Chairlift gondola clears legal hurdle


A MAJOR legal obstacle to the $18 million gondola chairlift on Arthurs Seat has been removed with Save Our Seat announcing it will not appeal a planning tribunal decision in the Supreme Court.

Save Our Seat had until last Wednesday to lodge an appeal against the Victorian Civil and Administrative Tribunal’s December decision to confirm Mornington Peninsula Shire Council’s approval of the ride last June.

Save Our Seat spokeswoman Kylie Greer said “on advice from our barristers, we would be hard pressed to overturn the VCAT decision”.
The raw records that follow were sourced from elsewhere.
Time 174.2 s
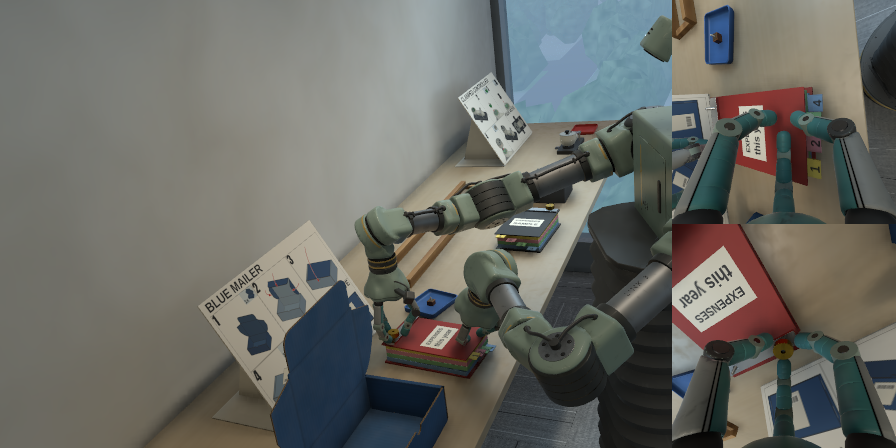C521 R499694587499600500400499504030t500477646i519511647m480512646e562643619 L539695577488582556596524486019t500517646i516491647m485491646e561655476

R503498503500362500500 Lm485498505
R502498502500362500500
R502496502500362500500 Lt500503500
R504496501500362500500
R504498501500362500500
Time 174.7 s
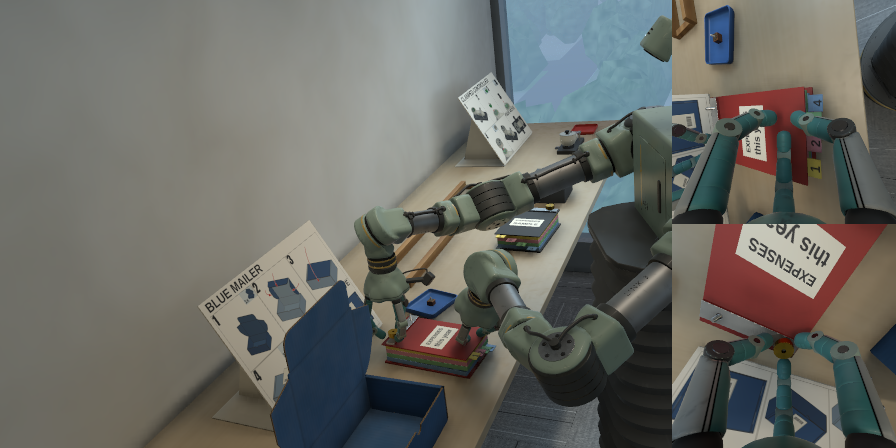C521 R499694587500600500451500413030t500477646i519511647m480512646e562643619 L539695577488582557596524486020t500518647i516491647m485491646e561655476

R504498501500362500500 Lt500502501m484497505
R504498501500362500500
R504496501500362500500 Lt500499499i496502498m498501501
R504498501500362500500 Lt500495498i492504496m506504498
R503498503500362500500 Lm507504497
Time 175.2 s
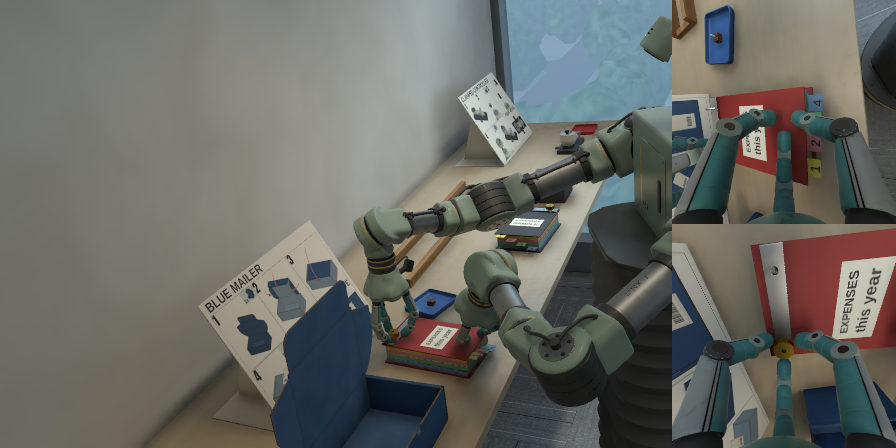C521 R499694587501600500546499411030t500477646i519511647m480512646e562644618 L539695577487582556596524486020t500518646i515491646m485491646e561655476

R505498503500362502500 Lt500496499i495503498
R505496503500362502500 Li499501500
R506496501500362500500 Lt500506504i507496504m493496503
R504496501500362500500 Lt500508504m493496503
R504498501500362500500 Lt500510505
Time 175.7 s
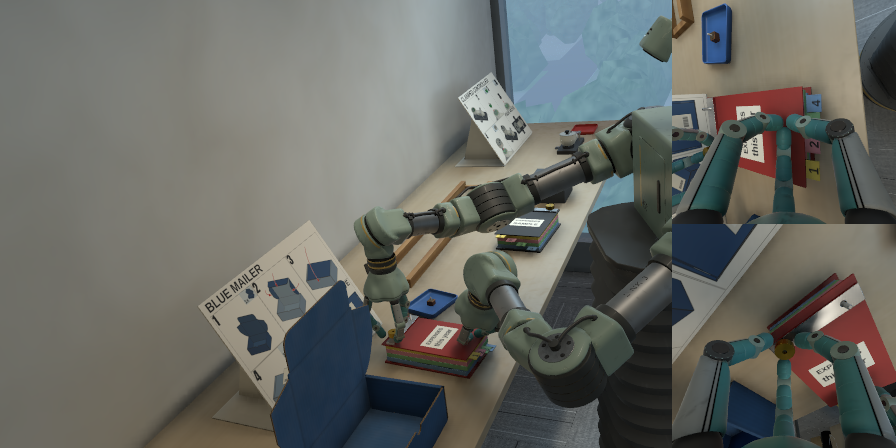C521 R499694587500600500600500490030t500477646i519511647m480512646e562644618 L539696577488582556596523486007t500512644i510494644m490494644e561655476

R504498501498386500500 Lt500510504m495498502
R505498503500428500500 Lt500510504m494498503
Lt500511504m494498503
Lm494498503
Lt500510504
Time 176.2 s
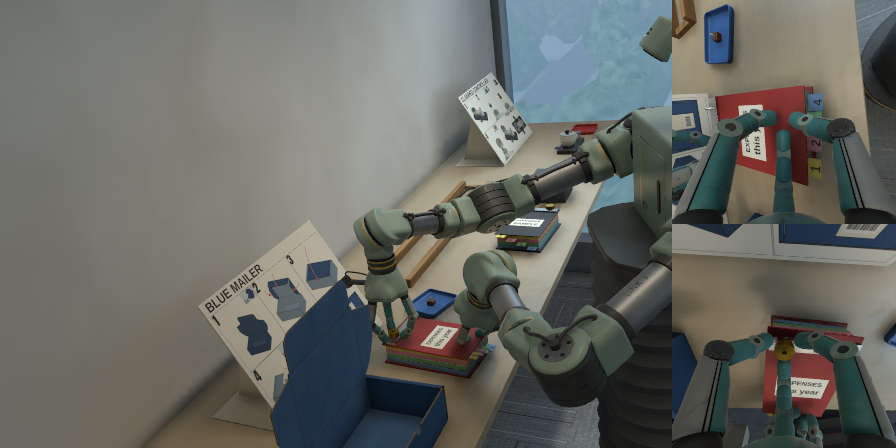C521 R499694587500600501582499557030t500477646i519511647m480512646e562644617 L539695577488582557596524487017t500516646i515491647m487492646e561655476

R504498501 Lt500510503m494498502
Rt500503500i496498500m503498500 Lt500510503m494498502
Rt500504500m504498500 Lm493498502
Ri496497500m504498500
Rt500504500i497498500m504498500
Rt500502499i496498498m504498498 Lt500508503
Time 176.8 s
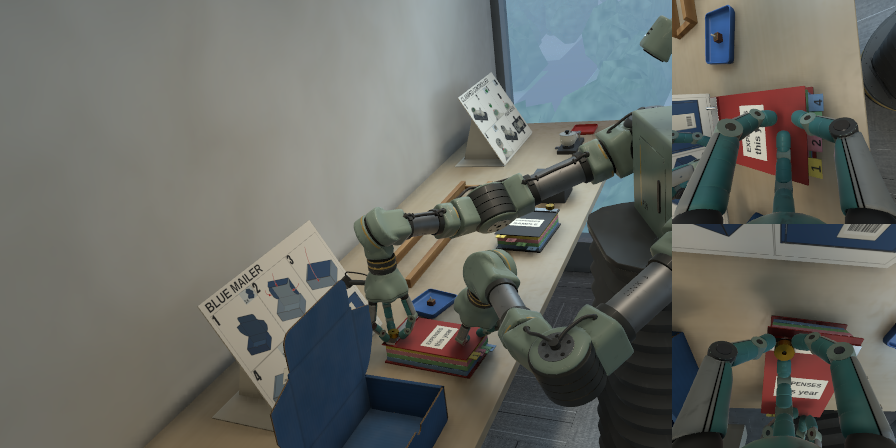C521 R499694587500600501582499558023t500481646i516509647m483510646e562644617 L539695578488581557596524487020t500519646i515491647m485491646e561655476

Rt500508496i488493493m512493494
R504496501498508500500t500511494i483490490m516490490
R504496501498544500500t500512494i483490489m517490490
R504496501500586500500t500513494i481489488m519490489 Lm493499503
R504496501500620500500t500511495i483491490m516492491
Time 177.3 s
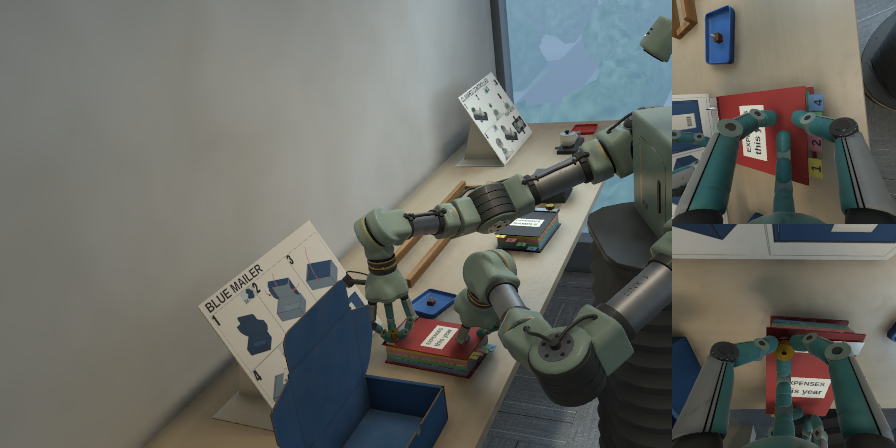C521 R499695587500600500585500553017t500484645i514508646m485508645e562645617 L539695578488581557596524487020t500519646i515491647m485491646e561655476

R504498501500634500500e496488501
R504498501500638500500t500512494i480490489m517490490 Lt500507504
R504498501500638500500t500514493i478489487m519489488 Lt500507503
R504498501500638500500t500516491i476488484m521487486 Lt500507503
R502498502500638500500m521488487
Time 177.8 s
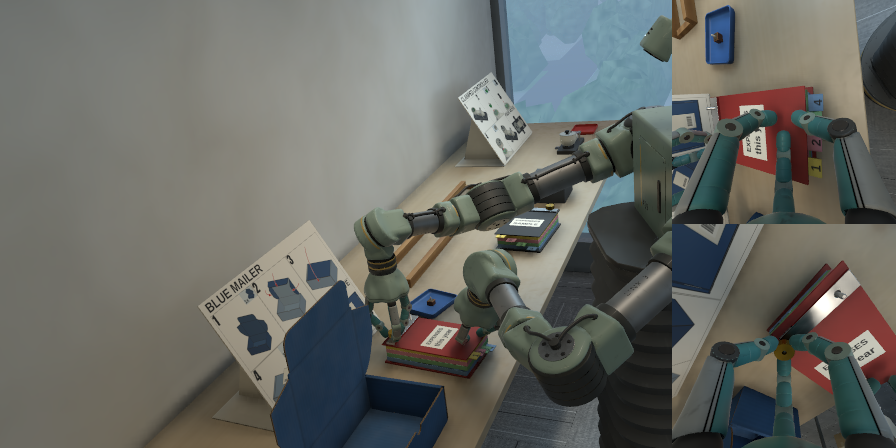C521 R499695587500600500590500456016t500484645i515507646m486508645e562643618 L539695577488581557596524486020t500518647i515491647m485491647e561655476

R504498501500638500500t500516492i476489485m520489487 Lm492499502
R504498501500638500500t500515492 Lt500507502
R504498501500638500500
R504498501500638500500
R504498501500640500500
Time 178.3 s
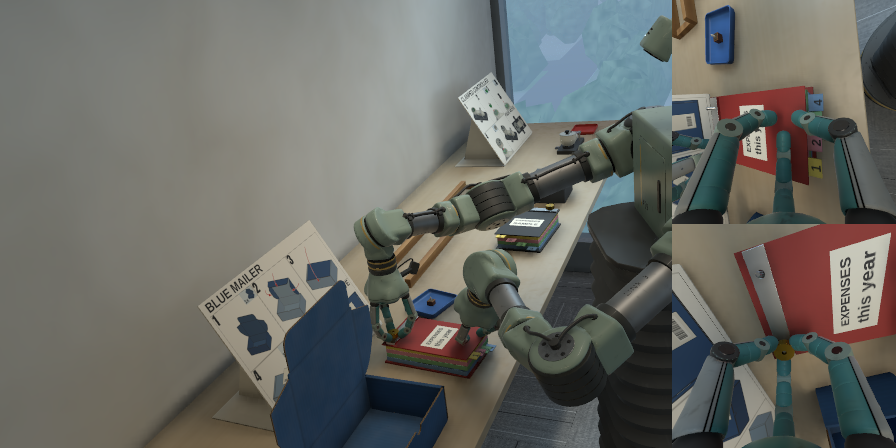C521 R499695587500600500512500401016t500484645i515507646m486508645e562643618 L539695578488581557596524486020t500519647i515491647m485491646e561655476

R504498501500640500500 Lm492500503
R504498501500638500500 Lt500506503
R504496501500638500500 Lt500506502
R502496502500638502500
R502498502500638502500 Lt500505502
Ms Greer said deciding not to appeal would not stop SOS from “pursuing political means” to prevent the gondola being built or challenging any subsequent decision by the shire to approve the chairlift consortium’s Bushfire Emergency Plan, which has not been finalised.

“We are extremely disappointed, but our next step is to lobby state government, the CFA and Mornington Peninsula Shire to make sure conditions are strictly adhered to,” she told The News.

The group is concerned that bushfire matters have not been dealt with adequately by authorities.

One of the group’s barristers, Rupert Watters, who worked for the Environment Defenders Office in Victoria and has been involved in several high-profile environment cases in Queensland and Tasmania, has told SOS that VCAT “plainly considered that it did have adequate material to make an assessment of the risk posed by fire and its manageability”.

SOS said it would likely lobby politicians, including new state Environment Minister Lisa Neville, and relevant statutory authorities as Arthurs Seat Skylift had not yet signed a lease with Parks Victoria.

Skylift’s Bushfire Emergency Plan must be approved by the shire council and other organisations.

Late last month, Skylift spokesman Simon McKeon said the consortium expected to sign a 50-year lease with Parks Victoria in the new year.
Mr McKeon said Skylift had been working with people “at the highest level of the CFA for four years”. “The gondola will not run on Code Red and other days of high fire danger,” he said.

The News understands some shire councillors are looking at the gondola proposal. It was approved by one vote mid-2014 and the balance of power on the council has changed since then.